Theory of Performance

The powerful interconnect within each SMP promises Clumps a significant performance advantage with respect to a NOW. Most applications can easily reap the benefits offered by fast communication. The full potential of Clumps may be difficult to achieve, however, as certain aspects of the system can degrade overall performance.

The most important of these issues is the balance of processors to NIC's inside each SMP. A Clumps application tuned to take advantage of the shared memory protocol makes subsequently less use of the network protocol, allowing processors that share network resources to operate at full potential. But for some applications, such as those with phases of all-to-all communication, tuning for Clumps may not be possible. In our system, each SMP uses three network interfaces to handle network traffic for eight processors, leading to three-way sharing for two of the NIC's.
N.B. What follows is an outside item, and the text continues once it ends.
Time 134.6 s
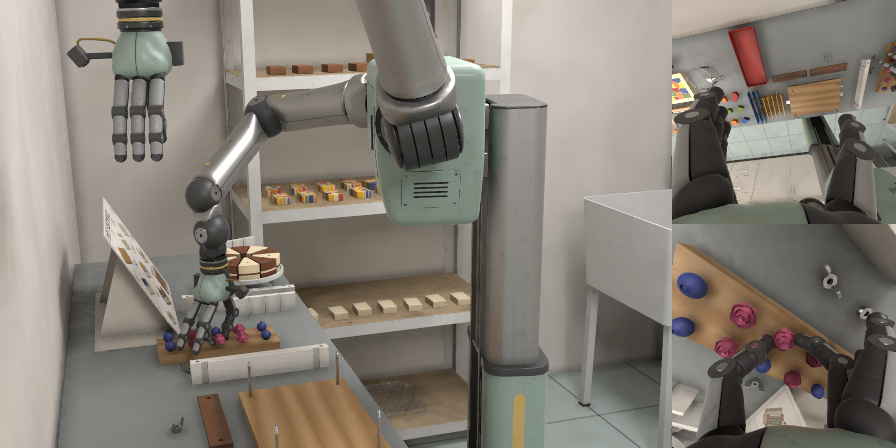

A second complication arises for applications written in a bulk synchronous style, which implicitly assume a reasonably balanced load. The use of multi-protocol communication can violate that assumption, as performance benefits depend on the fraction of traffic routed through the shared memory protocol. In such a case, the improvement in application execution time reflects only the minimum of the per-processor improvements--other processors idle until the slowest processor has finished the phase. As a first step towards tuning a bulk synchronous application for a Clump, a programmer can arrange the virtual processor layout to reduce the amount of communication traffic that must travel through the network.
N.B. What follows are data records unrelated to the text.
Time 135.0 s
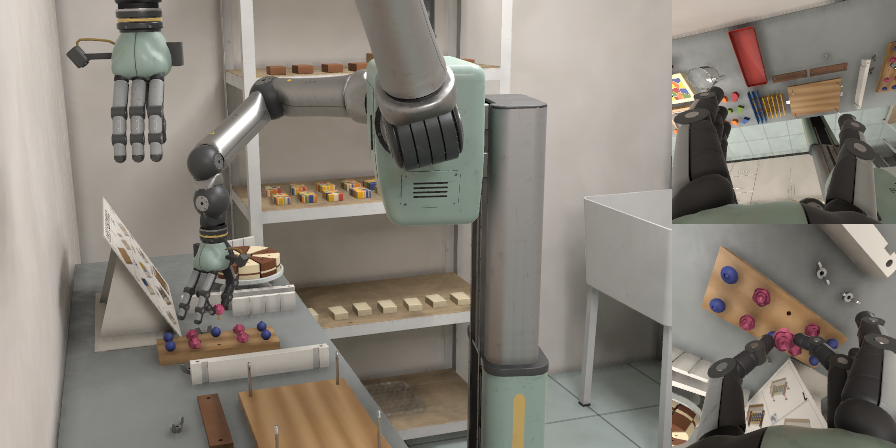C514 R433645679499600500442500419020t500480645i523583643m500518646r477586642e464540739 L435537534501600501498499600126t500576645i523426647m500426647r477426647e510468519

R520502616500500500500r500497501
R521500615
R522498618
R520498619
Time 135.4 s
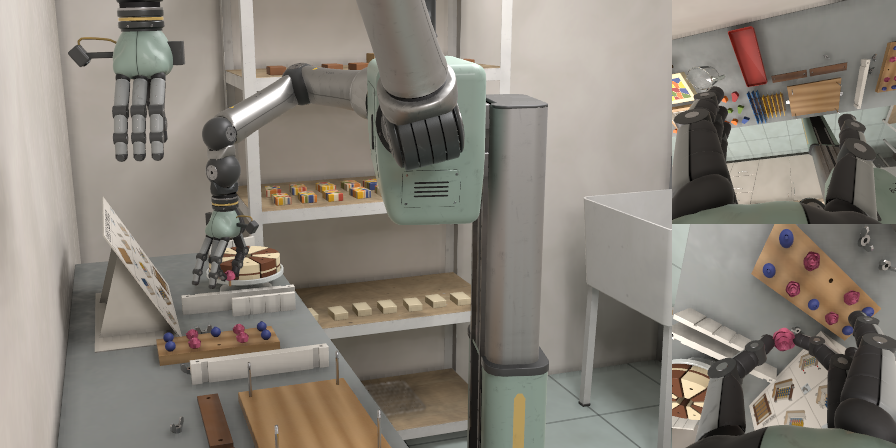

Finally, the additional complexity of cache-coherence support within an SMP results in longer memory latencies. On the Enterprise 5000, the difference is roughly 20% for memory not shared between processors. This memory latency penalty does not usually play a large role in performance, however, as it is mitigated by a number of factors, including a larger L2 cache, higher per-processor memory bandwidth, and locality of access in the application codes. A more restrictive constraint occurs in the form of aggregate memory bandwidth. Although the Gigaplane provides more bandwidth than the eight processors can use, the memory banks in each of our SMP's are not fully populated, limiting aggregate memory bandwidth to 400 MB/s. This artifact compounds the effect of the memory latency penalty and has significant impact on performance.

Application Profile

We chose to run each of the three Split-C applications with one or two sets of input parameters to illustrate performance effects. For each run, Table 3 lists the input parameters and per-processor memory requirement when running on the Clump. Table 4 separates communication volume for each run into network and local traffic.
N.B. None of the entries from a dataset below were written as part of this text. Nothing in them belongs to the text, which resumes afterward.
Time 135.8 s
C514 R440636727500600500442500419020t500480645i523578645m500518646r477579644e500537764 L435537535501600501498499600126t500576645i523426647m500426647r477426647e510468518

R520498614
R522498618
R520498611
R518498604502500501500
Run Input Parameters Memory
3D FFT 256x256x256 values 14 MB
CON/comm 3D underlying lattice
512,000 nodes/processor
25% edges present
32 MB
CON/comp 2D underlying lattice
640,000 nodes/processor
40% edges present
40 MB
EM3D/naive 2,500 nodes/processor
degree 20, 40% remote
naive layout
8.3 MB
EM3D/good 2,500 nodes/processor
degree 20, 40% remote
good layout
8.3 MB

Table 3: Input parameters and per-processor memory usage for application runs on the Clump. The CON runs differ in the balance between communication and local computation. The EM3D runs differ in the layout of virtual processors.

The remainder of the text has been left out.